For example, our brains are at their sharpest in the mornings due to the high levels of stress hormone cortisol in our bodies, which helps focus on complex tasks. Hence, mornings are the best time to tackle the most complex tasks on our agenda. Since this is the case, why not arrange for an early morning breakfast meeting with your team, or important clients? Venues such as L’etoile Cafe and Highlander Coffee Bar would certainly agree with me, and would be glad to organize a nice breakfast meeting for your team.

Our brains are at their sharpest in the mornings: Arrange for an early morning breakfast meeting with your team or clients to take advantage of this. (tweet this)

The bottom-line is this: Think outside the box when meeting up with Generation Y. Forget about hour-long meetings held around a conference table, facing a projector screen (with PowerPoint slides – Heaven forbid).

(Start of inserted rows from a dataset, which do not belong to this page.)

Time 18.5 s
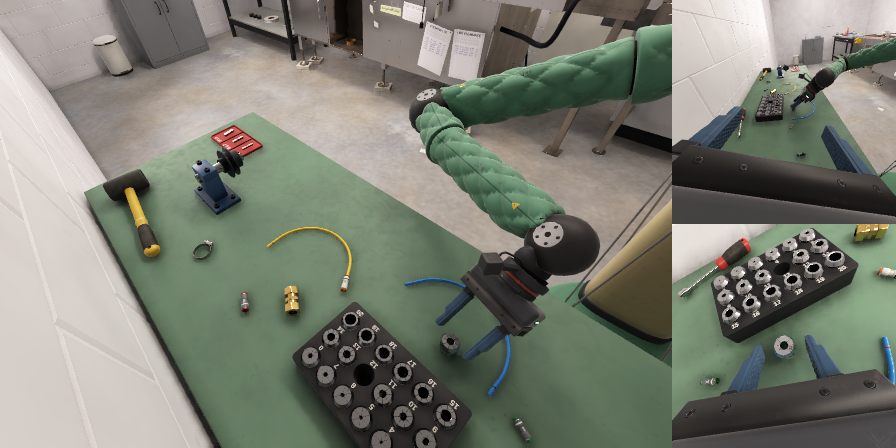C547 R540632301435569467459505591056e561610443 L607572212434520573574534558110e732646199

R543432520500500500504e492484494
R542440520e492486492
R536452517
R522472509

Do these instead: Be creative with meeting venues – cafes, restaurants, and even rooftop bars are much more likely locations for creative juices to start flowing. Experiment with the timing of meetings – breakfast meetings with investors, or talking strategy over brunch, might be the most agreeable to our natural body clocks.  Forget about meetings in comfy chairs – make an appointment with the wind and jogging track as well. Make an effort to connect effectively with your millennials, and they will respond enthusiastically.

Have you had any success in holding your meetings with any of the above-mentioned methods, or do you think that they won’t work? Let us know in the comments below, or tweet us @wearespaces!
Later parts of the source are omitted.